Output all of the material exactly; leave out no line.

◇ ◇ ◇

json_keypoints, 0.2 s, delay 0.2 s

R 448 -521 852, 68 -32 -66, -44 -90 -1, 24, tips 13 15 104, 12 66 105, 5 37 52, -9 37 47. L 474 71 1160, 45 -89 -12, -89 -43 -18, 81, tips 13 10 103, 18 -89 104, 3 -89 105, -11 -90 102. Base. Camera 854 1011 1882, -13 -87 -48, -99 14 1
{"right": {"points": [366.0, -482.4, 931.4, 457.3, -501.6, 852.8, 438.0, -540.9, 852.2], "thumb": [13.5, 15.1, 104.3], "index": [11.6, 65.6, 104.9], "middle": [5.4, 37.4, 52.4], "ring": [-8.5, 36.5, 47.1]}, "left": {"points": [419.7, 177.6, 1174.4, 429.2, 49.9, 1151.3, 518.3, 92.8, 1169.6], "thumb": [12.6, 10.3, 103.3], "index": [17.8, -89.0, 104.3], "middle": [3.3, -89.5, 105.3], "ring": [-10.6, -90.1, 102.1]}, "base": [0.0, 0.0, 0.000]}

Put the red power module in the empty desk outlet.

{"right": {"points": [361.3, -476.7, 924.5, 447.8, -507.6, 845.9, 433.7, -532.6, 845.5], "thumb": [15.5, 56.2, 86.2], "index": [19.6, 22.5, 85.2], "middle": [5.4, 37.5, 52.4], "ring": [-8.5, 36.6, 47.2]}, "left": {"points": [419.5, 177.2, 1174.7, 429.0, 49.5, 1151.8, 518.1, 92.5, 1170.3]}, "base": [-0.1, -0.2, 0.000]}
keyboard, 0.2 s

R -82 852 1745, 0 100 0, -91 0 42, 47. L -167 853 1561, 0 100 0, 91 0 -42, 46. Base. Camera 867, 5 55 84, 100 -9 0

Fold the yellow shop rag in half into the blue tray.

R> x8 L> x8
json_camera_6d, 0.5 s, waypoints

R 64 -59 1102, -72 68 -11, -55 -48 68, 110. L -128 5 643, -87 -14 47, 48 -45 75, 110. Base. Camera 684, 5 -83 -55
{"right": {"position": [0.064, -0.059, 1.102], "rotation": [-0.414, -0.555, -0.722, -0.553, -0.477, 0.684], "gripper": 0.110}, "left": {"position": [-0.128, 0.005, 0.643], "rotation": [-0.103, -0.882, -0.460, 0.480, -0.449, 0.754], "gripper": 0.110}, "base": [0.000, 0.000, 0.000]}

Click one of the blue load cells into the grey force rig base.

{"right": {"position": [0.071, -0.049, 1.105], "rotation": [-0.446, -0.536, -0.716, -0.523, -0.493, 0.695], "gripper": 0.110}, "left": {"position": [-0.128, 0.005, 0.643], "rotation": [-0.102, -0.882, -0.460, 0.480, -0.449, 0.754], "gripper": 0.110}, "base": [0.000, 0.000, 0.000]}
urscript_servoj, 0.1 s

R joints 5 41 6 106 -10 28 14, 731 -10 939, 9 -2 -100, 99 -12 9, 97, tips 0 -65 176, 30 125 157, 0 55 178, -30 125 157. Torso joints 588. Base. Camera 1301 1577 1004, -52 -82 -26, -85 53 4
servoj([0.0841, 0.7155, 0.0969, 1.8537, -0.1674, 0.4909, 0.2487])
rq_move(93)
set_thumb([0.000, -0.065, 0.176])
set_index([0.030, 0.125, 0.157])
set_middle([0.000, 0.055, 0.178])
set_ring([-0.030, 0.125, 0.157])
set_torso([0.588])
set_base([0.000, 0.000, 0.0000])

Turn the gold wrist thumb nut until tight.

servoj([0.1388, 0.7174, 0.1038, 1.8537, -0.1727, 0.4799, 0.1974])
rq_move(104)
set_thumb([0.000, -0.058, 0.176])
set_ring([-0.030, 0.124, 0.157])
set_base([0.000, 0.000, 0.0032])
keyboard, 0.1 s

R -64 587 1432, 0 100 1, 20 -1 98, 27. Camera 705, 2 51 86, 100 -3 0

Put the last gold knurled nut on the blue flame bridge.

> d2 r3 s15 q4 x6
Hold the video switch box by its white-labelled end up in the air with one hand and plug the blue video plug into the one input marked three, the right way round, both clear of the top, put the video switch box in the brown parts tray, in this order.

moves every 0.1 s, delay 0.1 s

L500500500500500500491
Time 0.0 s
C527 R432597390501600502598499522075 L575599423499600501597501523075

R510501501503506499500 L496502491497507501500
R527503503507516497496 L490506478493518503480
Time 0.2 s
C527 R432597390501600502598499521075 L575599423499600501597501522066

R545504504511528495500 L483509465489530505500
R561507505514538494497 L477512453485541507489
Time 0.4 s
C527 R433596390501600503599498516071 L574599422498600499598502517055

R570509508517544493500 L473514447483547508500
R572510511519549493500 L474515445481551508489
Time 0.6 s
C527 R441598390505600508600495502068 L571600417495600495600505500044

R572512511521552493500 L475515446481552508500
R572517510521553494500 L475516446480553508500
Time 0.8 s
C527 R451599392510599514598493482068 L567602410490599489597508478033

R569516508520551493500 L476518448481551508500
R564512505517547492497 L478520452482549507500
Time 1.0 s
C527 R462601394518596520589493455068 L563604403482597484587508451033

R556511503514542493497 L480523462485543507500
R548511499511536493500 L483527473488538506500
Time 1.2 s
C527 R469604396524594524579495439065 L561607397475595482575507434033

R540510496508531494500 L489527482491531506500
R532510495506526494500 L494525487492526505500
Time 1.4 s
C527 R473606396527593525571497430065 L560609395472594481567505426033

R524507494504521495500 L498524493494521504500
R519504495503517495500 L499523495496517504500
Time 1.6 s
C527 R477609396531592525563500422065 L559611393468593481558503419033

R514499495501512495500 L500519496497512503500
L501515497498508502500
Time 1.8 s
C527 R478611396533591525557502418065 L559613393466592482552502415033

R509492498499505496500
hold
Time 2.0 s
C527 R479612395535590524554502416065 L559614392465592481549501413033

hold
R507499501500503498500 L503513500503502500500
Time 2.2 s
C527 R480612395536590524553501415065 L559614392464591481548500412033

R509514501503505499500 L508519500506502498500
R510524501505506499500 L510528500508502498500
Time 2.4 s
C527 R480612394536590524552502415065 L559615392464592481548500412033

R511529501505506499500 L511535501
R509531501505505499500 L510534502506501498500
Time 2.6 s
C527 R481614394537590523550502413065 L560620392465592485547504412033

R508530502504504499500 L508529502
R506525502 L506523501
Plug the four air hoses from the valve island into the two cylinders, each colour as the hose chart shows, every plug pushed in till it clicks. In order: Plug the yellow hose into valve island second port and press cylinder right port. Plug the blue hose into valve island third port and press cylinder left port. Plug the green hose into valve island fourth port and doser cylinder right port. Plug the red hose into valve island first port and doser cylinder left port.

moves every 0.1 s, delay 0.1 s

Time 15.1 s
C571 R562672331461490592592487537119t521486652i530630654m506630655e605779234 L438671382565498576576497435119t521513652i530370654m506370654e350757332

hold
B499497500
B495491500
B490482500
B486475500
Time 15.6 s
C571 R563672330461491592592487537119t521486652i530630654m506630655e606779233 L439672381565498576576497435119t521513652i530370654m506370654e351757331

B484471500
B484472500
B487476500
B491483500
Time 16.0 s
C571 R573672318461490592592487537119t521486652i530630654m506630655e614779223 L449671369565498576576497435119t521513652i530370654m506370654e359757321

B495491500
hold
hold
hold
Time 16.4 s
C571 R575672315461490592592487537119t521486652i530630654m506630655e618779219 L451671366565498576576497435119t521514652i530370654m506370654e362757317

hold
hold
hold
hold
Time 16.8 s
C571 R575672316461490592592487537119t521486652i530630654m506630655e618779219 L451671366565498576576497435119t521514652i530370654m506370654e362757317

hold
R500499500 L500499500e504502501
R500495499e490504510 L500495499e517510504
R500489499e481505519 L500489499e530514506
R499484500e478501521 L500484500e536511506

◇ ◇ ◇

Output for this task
json_keypoints, 0.2 s, delay 0.2 s

R 448 -521 852, 68 -32 -66, -44 -90 -1, 24, tips 13 15 104, 12 66 105, 5 37 52, -9 37 47. L 474 71 1160, 45 -89 -12, -89 -43 -18, 81, tips 13 10 103, 18 -89 104, 3 -89 105, -11 -90 102. Base. Camera 854 1011 1882, -13 -87 -48, -99 14 1
{"right": {"points": [366.0, -482.4, 931.4, 457.3, -501.6, 852.8, 438.0, -540.9, 852.2], "thumb": [13.5, 15.1, 104.3], "index": [11.6, 65.6, 104.9], "middle": [5.4, 37.4, 52.4], "ring": [-8.5, 36.5, 47.1]}, "left": {"points": [419.7, 177.6, 1174.4, 429.2, 49.9, 1151.3, 518.3, 92.8, 1169.6], "thumb": [12.6, 10.3, 103.3], "index": [17.8, -89.0, 104.3], "middle": [3.3, -89.5, 105.3], "ring": [-10.6, -90.1, 102.1]}, "base": [0.0, 0.0, 0.000]}

Put the red power module in the empty desk outlet.

{"right": {"points": [361.3, -476.7, 924.5, 447.8, -507.6, 845.9, 433.7, -532.6, 845.5], "thumb": [15.5, 56.2, 86.2], "index": [19.6, 22.5, 85.2], "middle": [5.4, 37.5, 52.4], "ring": [-8.5, 36.6, 47.2]}, "left": {"points": [419.5, 177.2, 1174.7, 429.0, 49.5, 1151.8, 518.1, 92.5, 1170.3]}, "base": [-0.1, -0.2, 0.000]}
keyboard, 0.2 s

R -82 852 1745, 0 100 0, -91 0 42, 47. L -167 853 1561, 0 100 0, 91 0 -42, 46. Base. Camera 867, 5 55 84, 100 -9 0

Fold the yellow shop rag in half into the blue tray.

R> x8 L> x8
json_camera_6d, 0.5 s, waypoints

R 64 -59 1102, -72 68 -11, -55 -48 68, 110. L -128 5 643, -87 -14 47, 48 -45 75, 110. Base. Camera 684, 5 -83 -55
{"right": {"position": [0.064, -0.059, 1.102], "rotation": [-0.414, -0.555, -0.722, -0.553, -0.477, 0.684], "gripper": 0.110}, "left": {"position": [-0.128, 0.005, 0.643], "rotation": [-0.103, -0.882, -0.460, 0.480, -0.449, 0.754], "gripper": 0.110}, "base": [0.000, 0.000, 0.000]}

Click one of the blue load cells into the grey force rig base.

{"right": {"position": [0.071, -0.049, 1.105], "rotation": [-0.446, -0.536, -0.716, -0.523, -0.493, 0.695], "gripper": 0.110}, "left": {"position": [-0.128, 0.005, 0.643], "rotation": [-0.102, -0.882, -0.460, 0.480, -0.449, 0.754], "gripper": 0.110}, "base": [0.000, 0.000, 0.000]}
urscript_servoj, 0.1 s

R joints 5 41 6 106 -10 28 14, 731 -10 939, 9 -2 -100, 99 -12 9, 97, tips 0 -65 176, 30 125 157, 0 55 178, -30 125 157. Torso joints 588. Base. Camera 1301 1577 1004, -52 -82 -26, -85 53 4
servoj([0.0841, 0.7155, 0.0969, 1.8537, -0.1674, 0.4909, 0.2487])
rq_move(93)
set_thumb([0.000, -0.065, 0.176])
set_index([0.030, 0.125, 0.157])
set_middle([0.000, 0.055, 0.178])
set_ring([-0.030, 0.125, 0.157])
set_torso([0.588])
set_base([0.000, 0.000, 0.0000])

Turn the gold wrist thumb nut until tight.

servoj([0.1388, 0.7174, 0.1038, 1.8537, -0.1727, 0.4799, 0.1974])
rq_move(104)
set_thumb([0.000, -0.058, 0.176])
set_ring([-0.030, 0.124, 0.157])
set_base([0.000, 0.000, 0.0032])
keyboard, 0.1 s

R -64 587 1432, 0 100 1, 20 -1 98, 27. Camera 705, 2 51 86, 100 -3 0

Put the last gold knurled nut on the blue flame bridge.

> d2 r3 s15 q4 x6
Hold the video switch box by its white-labelled end up in the air with one hand and plug the blue video plug into the one input marked three, the right way round, both clear of the top, put the video switch box in the brown parts tray, in this order.

moves every 0.1 s, delay 0.1 s

L500500500500500500491
Time 0.0 s
C527 R432597390501600502598499522075 L575599423499600501597501523075

R510501501503506499500 L496502491497507501500
R527503503507516497496 L490506478493518503480
Time 0.2 s
C527 R432597390501600502598499521075 L575599423499600501597501522066

R545504504511528495500 L483509465489530505500
R561507505514538494497 L477512453485541507489
Time 0.4 s
C527 R433596390501600503599498516071 L574599422498600499598502517055

R570509508517544493500 L473514447483547508500
R572510511519549493500 L474515445481551508489
Time 0.6 s
C527 R441598390505600508600495502068 L571600417495600495600505500044

R572512511521552493500 L475515446481552508500
R572517510521553494500 L475516446480553508500
Time 0.8 s
C527 R451599392510599514598493482068 L567602410490599489597508478033

R569516508520551493500 L476518448481551508500
R564512505517547492497 L478520452482549507500
Time 1.0 s
C527 R462601394518596520589493455068 L563604403482597484587508451033

R556511503514542493497 L480523462485543507500
R548511499511536493500 L483527473488538506500
Time 1.2 s
C527 R469604396524594524579495439065 L561607397475595482575507434033

R540510496508531494500 L489527482491531506500
R532510495506526494500 L494525487492526505500
Time 1.4 s
C527 R473606396527593525571497430065 L560609395472594481567505426033

R524507494504521495500 L498524493494521504500
R519504495503517495500 L499523495496517504500
Time 1.6 s
C527 R477609396531592525563500422065 L559611393468593481558503419033

R514499495501512495500 L500519496497512503500
L501515497498508502500
Time 1.8 s
C527 R478611396533591525557502418065 L559613393466592482552502415033

R509492498499505496500
hold
Time 2.0 s
C527 R479612395535590524554502416065 L559614392465592481549501413033

hold
R507499501500503498500 L503513500503502500500
Time 2.2 s
C527 R480612395536590524553501415065 L559614392464591481548500412033

R509514501503505499500 L508519500506502498500
R510524501505506499500 L510528500508502498500
Time 2.4 s
C527 R480612394536590524552502415065 L559615392464592481548500412033

R511529501505506499500 L511535501
R509531501505505499500 L510534502506501498500
Time 2.6 s
C527 R481614394537590523550502413065 L560620392465592485547504412033

R508530502504504499500 L508529502
R506525502 L506523501
Plug the four air hoses from the valve island into the two cylinders, each colour as the hose chart shows, every plug pushed in till it clicks. In order: Plug the yellow hose into valve island second port and press cylinder right port. Plug the blue hose into valve island third port and press cylinder left port. Plug the green hose into valve island fourth port and doser cylinder right port. Plug the red hose into valve island first port and doser cylinder left port.

moves every 0.1 s, delay 0.1 s

Time 15.1 s
C571 R562672331461490592592487537119t521486652i530630654m506630655e605779234 L438671382565498576576497435119t521513652i530370654m506370654e350757332

hold
B499497500
B495491500
B490482500
B486475500
Time 15.6 s
C571 R563672330461491592592487537119t521486652i530630654m506630655e606779233 L439672381565498576576497435119t521513652i530370654m506370654e351757331

B484471500
B484472500
B487476500
B491483500
Time 16.0 s
C571 R573672318461490592592487537119t521486652i530630654m506630655e614779223 L449671369565498576576497435119t521513652i530370654m506370654e359757321

B495491500
hold
hold
hold
Time 16.4 s
C571 R575672315461490592592487537119t521486652i530630654m506630655e618779219 L451671366565498576576497435119t521514652i530370654m506370654e362757317

hold
hold
hold
hold
Time 16.8 s
C571 R575672316461490592592487537119t521486652i530630654m506630655e618779219 L451671366565498576576497435119t521514652i530370654m506370654e362757317

hold
R500499500 L500499500e504502501
R500495499e490504510 L500495499e517510504
R500489499e481505519 L500489499e530514506
R499484500e478501521 L500484500e536511506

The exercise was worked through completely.